Please pay attention to these lines to diagnostic job failure reason

line head above example log info
[ExitDiagnostics] ExitStatus undefined in Launcher, maybe UserApplication itself failed.
[ExitCode] 134
Exception message No such object: cntk-test-4621-17223-container_e9878_1532412068340_0018_01_000002.
Shell output [DEBUG] EXIT signal received in yarn container, exiting ...[DEBUG] cntk-test-4621-17223-container_e9878_1532412068340_0018_01_000002 does not exist.
ContainerLogHttpAddress http://10.151.40.165:8042/node/containerlogs/container_e9878_1532412068340_0018_01_000002/core/
AppCacheNetworkPath 10.151.40.165:/var/lib/hadoopdata/nm-local-dir/usercache/core/appcache/application_1532412068340_0018
ContainerLogNetworkPath 10.151.40.165:/var/lib/yarn/userlogs/application_1532412068340_0018/container_e9878_1532412068340_0018_01_000002
[ApplicationCompletionReason] [g2p_train]: FailedTaskCount 1 has reached MinFailedTaskCount 1.

we could get information:

  1. UserApplication itself failed.
  2. cntk-test-4621-17223-container_e9878_1532412068340_0018_01_000002 does not exist is the reason.
  3. Then we could visit http://10.151.40.165:8042/node/containerlogs/container_e9878_1532412068340_0018_01_000002/core/ at step 1.2 to detect task failure reason.

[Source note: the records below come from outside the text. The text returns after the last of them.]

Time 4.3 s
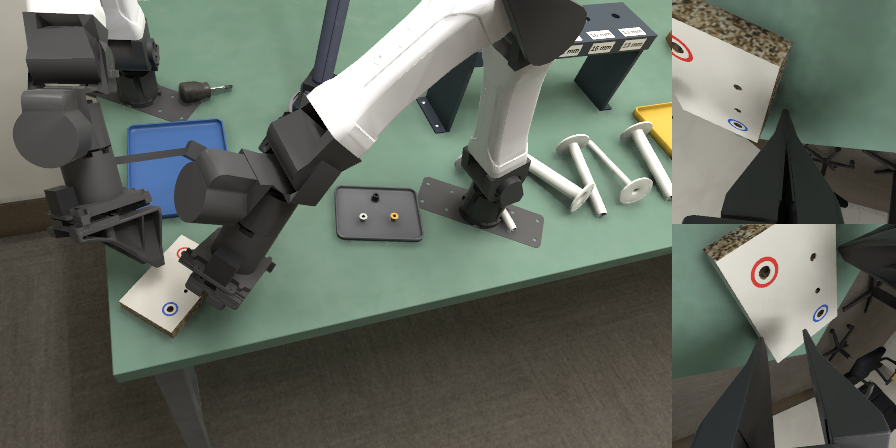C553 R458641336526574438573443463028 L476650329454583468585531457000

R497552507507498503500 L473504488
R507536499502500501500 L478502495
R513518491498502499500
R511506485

1.2 View job each task container log

  • Check the failed task log who triggered the whole attempt failed, i.e.

ContainerLogHttpAddress:

http://10.151.40.165:8042/node/containerlogs/container_e9878_1532412068340_0018_01_000002/core/

  • Or check other tasks logs:

PAI_job_retry

1.3 Job exitStatus Convention

You can check all the defined ExitStatus by: ExitType, ExitDiagnostics from framework launcher USERMANUAL.md

2 Diagnostic job retried many times reason

If the Framework retried many times, check other attempts by searching the FrameworkName in the YARN Web:

  • Visit YARN URL: http://master_ip/yarn/ or http://master_ip:8088
  • Seach by the job name key words

PAI_job_task_container

  • Click the ID or History key word to redirect to the job am log pages. Then user could refer section 1 to diagnostic job history retry failure reason.

Note:

  • History job number limit: Currently, OpenPAI's yarn only store 1000 jobs' logs. User maybe can not find some old job's logs. For example, frequently retried job logs.
  • Job container log rotation: In order to prevent the historical log from being too large, OpenPAI configure the docker log rotation by file docker-daemon.json. The default configuration:
    • "max-size": "100m": The maximum size of the log before it is rolled. A positive integer plus a modifier representing the unit of measure (k, m, or g). Defaults to -1 (unlimited).,
    • "max-file": "10": The maximum number of log files that can be present. If rolling the logs creates excess files, the oldest file is removed. Only effective when max-size is also set. A positive integer. Defaults to 1.